In Gesprächen mit Bürgermeister und Ersten Stadtrat wurde der Wunsch nach mehr Fahrradständern geäußert und der Bau angeregt. 2019 entstanden daraufhin viele neuen Stellplätze in der Innenstadt. Anschließen wurde ein Antragsvorschlag für das Aufstellen von Fahrradständern an Gleis 2 des Bahnhofes vom Jugendbeirat eingebracht. Dieser Vorschlag wurde nun von den Fraktionen CDU und Bündnis 90 die Grünen gemeinsam eingebracht.
Außerdem wurden Gespräche mit der SV der Einhardschule geführt, welche als Ansprechpartner für den Fahrradständermangel an der Schule diente. Hier gab es jedoch schon eine Initiative mehr Fahrradständer aufzustellen, da das Problem schon selbst erkannt und angegangen wurde.

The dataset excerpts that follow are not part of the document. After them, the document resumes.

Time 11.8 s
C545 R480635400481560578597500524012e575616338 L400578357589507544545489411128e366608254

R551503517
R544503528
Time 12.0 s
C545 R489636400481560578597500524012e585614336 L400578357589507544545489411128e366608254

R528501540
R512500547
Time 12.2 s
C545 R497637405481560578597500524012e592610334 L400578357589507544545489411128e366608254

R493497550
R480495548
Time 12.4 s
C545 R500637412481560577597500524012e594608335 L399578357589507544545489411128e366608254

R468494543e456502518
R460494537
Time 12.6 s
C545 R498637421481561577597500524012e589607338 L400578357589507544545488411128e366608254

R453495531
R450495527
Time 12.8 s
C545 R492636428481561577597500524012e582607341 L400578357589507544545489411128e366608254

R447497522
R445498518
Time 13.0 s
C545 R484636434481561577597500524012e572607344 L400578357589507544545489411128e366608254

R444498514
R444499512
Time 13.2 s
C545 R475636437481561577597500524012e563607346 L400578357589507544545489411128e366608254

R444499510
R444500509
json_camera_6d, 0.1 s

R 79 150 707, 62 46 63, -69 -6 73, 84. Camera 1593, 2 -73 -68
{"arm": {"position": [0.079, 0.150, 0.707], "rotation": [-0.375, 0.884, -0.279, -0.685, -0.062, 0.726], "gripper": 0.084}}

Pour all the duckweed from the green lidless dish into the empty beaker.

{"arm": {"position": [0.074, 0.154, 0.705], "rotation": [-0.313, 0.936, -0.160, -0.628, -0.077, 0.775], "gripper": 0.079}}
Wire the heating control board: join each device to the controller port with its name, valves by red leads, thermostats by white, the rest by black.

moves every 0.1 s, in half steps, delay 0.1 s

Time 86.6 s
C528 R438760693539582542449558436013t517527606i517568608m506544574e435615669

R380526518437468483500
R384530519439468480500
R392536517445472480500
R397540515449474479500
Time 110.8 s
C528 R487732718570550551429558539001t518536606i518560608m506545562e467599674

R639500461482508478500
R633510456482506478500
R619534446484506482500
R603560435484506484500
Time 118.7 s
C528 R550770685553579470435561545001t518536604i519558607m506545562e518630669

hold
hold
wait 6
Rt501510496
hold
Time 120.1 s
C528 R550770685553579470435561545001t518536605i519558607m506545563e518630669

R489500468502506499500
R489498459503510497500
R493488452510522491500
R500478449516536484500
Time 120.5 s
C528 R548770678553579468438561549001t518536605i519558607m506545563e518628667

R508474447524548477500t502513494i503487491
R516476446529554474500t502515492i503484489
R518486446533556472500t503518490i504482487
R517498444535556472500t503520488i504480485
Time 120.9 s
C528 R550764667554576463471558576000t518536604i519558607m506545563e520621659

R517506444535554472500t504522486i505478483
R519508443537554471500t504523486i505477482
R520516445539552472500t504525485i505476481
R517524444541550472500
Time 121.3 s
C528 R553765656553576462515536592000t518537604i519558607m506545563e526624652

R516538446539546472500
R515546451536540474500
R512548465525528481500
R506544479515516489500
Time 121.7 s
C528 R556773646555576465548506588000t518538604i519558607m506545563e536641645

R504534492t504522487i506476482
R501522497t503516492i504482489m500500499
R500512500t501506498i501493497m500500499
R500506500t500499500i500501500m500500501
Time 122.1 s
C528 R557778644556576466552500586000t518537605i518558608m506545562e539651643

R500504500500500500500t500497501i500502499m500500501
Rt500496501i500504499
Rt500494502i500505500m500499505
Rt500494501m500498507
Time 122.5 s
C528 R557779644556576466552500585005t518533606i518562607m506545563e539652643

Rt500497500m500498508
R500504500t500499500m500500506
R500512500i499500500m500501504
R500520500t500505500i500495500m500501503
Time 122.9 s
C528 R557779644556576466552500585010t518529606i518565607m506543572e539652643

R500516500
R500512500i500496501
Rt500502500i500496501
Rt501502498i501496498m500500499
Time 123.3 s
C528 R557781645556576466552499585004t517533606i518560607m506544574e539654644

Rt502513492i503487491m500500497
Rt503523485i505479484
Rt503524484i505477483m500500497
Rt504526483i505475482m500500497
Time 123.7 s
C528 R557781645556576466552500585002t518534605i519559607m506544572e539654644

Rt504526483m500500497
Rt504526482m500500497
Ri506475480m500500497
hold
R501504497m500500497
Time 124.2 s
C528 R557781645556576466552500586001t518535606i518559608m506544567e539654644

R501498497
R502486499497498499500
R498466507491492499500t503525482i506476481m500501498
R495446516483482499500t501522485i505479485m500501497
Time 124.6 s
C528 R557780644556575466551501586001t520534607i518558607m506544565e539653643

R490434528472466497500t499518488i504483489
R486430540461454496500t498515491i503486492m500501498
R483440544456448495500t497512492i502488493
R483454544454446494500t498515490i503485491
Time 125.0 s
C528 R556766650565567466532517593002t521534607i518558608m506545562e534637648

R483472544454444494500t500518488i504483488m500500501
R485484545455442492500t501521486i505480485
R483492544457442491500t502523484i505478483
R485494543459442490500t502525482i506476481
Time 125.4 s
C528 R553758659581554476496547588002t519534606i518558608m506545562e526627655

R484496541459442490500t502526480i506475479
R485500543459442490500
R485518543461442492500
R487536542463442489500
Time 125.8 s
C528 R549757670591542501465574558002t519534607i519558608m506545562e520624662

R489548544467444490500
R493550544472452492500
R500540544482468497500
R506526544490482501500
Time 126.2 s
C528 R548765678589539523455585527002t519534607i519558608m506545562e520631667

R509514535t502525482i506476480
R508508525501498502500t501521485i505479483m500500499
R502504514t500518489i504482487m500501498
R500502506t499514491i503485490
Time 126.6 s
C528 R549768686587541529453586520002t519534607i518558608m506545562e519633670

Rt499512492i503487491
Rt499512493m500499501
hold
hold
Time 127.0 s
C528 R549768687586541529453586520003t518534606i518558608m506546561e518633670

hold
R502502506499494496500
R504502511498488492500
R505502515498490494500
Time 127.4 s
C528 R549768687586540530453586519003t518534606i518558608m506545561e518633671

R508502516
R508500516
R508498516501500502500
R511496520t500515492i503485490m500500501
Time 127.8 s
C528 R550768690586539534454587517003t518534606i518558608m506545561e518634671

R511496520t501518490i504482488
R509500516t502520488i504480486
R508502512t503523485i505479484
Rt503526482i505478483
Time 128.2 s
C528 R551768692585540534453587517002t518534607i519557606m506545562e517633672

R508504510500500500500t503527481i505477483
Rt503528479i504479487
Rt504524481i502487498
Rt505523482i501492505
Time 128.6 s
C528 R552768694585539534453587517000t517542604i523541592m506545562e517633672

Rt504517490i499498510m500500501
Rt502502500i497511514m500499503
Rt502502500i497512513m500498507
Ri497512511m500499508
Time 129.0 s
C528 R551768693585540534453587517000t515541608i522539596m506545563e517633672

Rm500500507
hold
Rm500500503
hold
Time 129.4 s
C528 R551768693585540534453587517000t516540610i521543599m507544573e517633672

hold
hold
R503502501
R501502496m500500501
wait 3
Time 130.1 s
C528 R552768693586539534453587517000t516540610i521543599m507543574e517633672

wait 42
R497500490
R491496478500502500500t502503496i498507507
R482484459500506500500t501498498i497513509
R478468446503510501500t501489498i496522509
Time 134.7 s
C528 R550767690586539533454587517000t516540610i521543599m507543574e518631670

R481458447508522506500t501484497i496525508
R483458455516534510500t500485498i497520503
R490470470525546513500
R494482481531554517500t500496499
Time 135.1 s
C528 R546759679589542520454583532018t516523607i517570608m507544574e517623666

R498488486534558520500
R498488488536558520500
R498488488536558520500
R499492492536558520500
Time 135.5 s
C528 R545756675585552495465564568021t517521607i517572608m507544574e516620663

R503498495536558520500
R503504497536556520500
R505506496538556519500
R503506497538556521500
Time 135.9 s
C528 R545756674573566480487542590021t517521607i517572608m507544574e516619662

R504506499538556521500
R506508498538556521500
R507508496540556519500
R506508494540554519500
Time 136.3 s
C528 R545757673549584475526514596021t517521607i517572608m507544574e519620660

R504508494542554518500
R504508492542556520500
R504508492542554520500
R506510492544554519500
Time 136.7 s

Was planen wir für die Zukunft?

Wir bleiben weiter im Gespräch mit der Stadt und den Schülervertretungen der Schulen, weil gerade dort das Problem noch nicht endgültig geklärt werden konnte. Gerne könnt ihr uns noch weitere Standorte nennen, bei denen eurer Meinung nach noch Bedarf an Fahrradständern besteht.

4. Hopper

Umfrageergebnisse

In der Umfrage wurde von vielen Schülern, gerade ab dem Alter von 16 Jahren, die schlechte Anbindung Seligenstadts in den späten Abendstunden bemängelt. Außerdem wurde bemängelt, dass die Anbindung der einzelnen Stadtteile sowie Mainhausen und Hainburg zu diesen Zeiten noch schlechter angebunden seien.

Was haben wir gemacht?

Wir stehen im regelmäßigen Austausch mit Herrn Maatz von der Kreisverkehrsgesellschaft Offenbach und haben im Bezug auf diese Problematiken aus gespannt die Entwicklung des Hoppers verfolgt, welchen uns Herr Maatz bei unserer 123. Sitzung erstmals vorstellte. Hier erkannten wir schon gleich die Problematik, dass die Fahrzeiten des Hoppers auf „tagsüber“ von 5:30 Uhr bis 01:30 Uhr begrenzt sind und dies nachts eine Verschlechterung im Vergleich zum AST darstellt. Diese Kritik gaben wir weiter und veröffentlichten anschließend nach Abschluss der Testphase ein Offenes Feedback zum Hopper. Außerdem gab es im Dezember 2019 ein Gespräch mit Marcel Biederbick von der KvgOF in dem wir erneut die uns zugetragenen Kritikpunkte angesprochen haben.

Weshalb ist noch nichts umgesetzt?

Der Vorschlag den Betrieb am Wochenende auf 1-2h zu verlängern wurde erstmal zurückgestellt, da es im Moment größere „Baustellen“ am Tagesbetrieb gibt und man auch keine Konkurrenz zu einem Taxiunternehmen werden möchte. Das ein Taxi um einiges teuer ist als der Hopper ist Ihnen bewusst. In anderen Bereichen konnte sich der Hopper allerdings schon verbessern. Die Zahlungsmöglichkeiten wurden erweitert, und es können Vorrausbuchungen bis zu 1,5 Stunden vor der Fahrt vorgenommen werden.

Was planen wir für die Zukunft?

Wir stehen weiterhin in engem Austausch mit der kvgOf und werden unsere Kritik äußern. Gerne könnt ihr uns auch wie gehabt Beispiele nennen, wo der ÖPNV und insbesondere der Hopper noch nicht wie gewünscht funktioniert.